Entscheidungsdatum: 07.11.2016
Zur berufsrechtlichen Zulässigkeit einer mit einem Werbeaufdruck versehenen, im Gerichtssaal getragenen Anwaltsrobe.
Die Berufung des Klägers gegen das Urteil des 1. Senats des Anwaltsgerichtshofs des Landes Nordrhein-Westfalen vom 29. Mai 2015 wird zurückgewiesen.
Der Kläger hat die Kosten des Berufungsverfahrens zu tragen.
Der Gegenstandswert für das Berufungsverfahren wird auf 5.000 € festgesetzt.
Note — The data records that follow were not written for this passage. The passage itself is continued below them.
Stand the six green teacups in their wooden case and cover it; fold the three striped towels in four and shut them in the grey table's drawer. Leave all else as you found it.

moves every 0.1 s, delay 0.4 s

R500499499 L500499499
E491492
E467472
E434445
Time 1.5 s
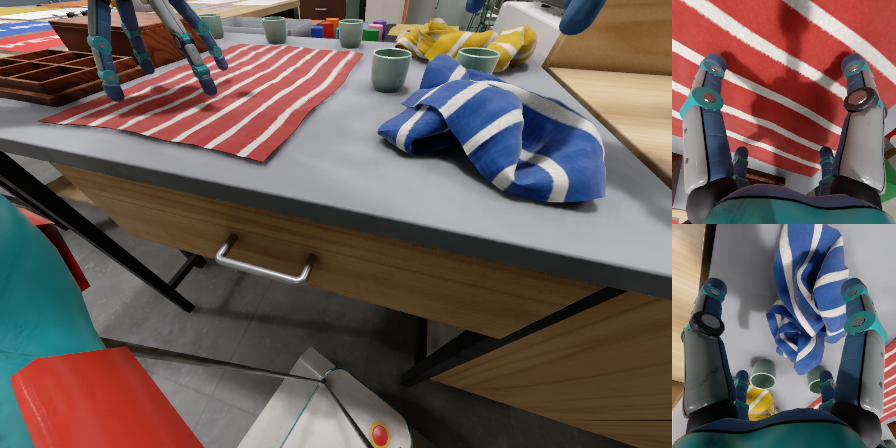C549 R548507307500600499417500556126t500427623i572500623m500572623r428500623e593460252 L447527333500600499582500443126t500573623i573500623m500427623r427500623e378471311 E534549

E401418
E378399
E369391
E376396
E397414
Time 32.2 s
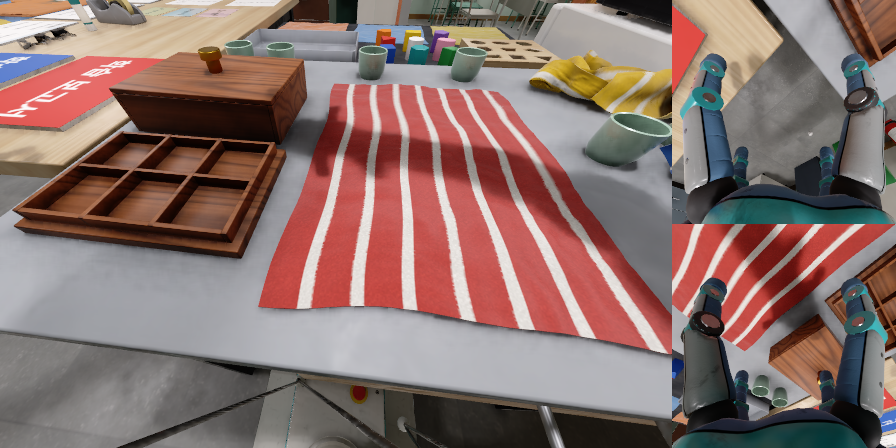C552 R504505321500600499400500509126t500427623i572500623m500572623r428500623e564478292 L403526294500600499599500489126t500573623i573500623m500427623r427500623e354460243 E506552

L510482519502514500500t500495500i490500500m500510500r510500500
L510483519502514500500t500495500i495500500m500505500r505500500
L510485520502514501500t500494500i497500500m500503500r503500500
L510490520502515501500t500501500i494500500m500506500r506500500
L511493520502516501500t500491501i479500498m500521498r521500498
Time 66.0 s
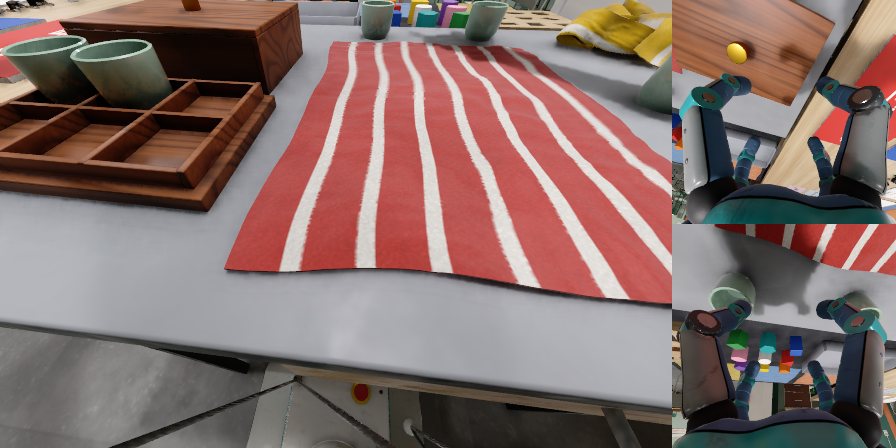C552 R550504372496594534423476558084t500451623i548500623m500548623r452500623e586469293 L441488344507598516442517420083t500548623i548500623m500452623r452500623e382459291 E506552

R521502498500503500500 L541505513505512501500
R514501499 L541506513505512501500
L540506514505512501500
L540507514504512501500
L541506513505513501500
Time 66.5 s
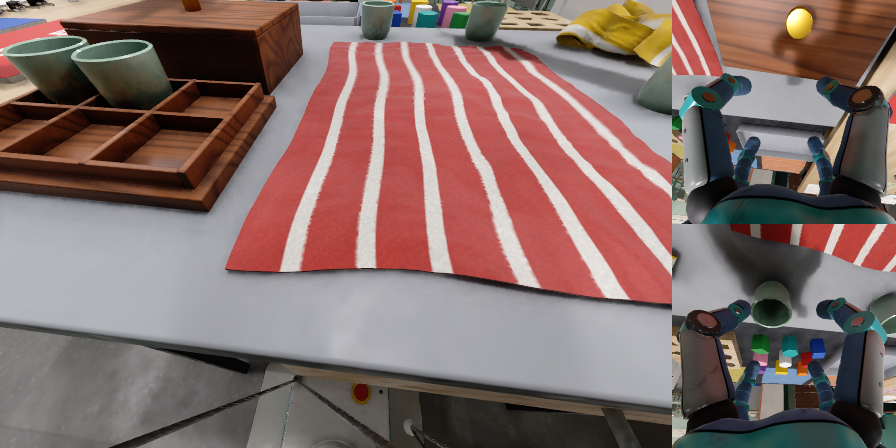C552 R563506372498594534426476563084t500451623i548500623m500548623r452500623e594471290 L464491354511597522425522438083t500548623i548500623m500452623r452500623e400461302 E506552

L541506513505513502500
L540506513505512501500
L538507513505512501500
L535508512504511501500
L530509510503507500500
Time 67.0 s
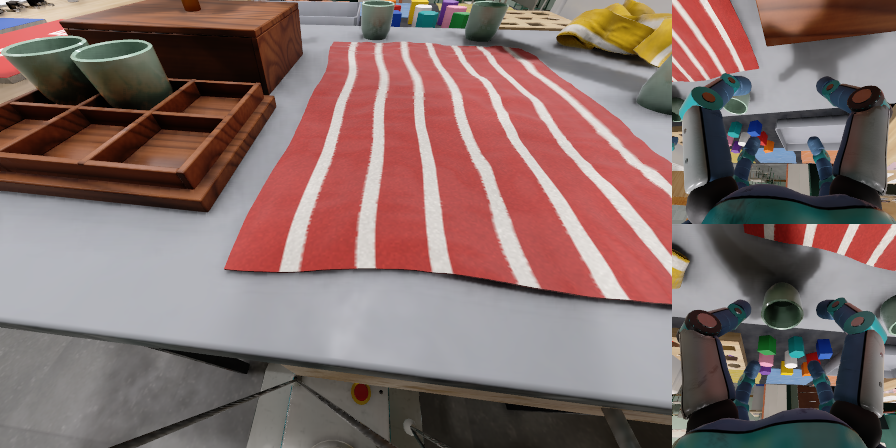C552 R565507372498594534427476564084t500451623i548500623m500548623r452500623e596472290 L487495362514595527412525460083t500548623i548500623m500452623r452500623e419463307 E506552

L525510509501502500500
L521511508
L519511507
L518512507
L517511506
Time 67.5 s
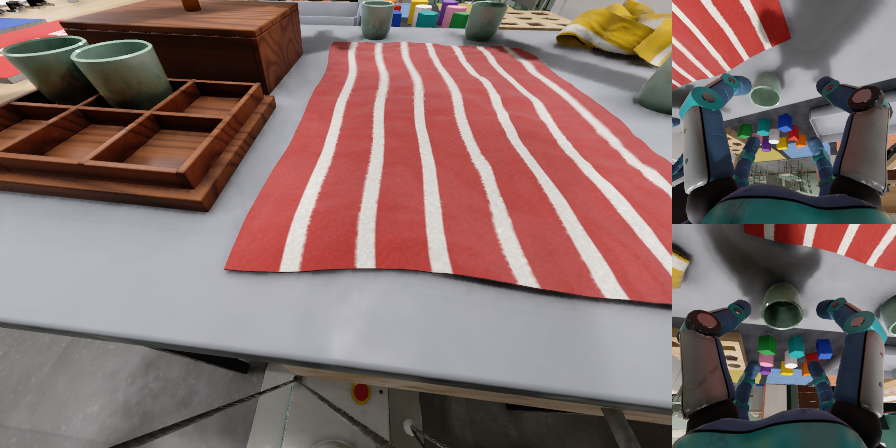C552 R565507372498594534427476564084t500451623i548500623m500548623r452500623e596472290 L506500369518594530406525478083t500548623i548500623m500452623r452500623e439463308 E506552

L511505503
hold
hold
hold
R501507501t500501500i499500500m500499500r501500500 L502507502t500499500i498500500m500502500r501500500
Der Kläger ist seit 2004 Mitglied der Beklagten. Er wendet sich gegen einen belehrenden Hinweis der Beklagten vom 26. Mai 2015. Dieser war auf seine Bitte ergangen, ihn über die berufsrechtliche Zulässigkeit eines von ihm ins Auge gefassten Aufdrucks beziehungsweise einer Bestickung seiner Anwaltsrobe auf deren oberen Rückenbereich mit den Worten "Dr. R. " und der Internetadresse "www.dr-r. .de" zu belehren.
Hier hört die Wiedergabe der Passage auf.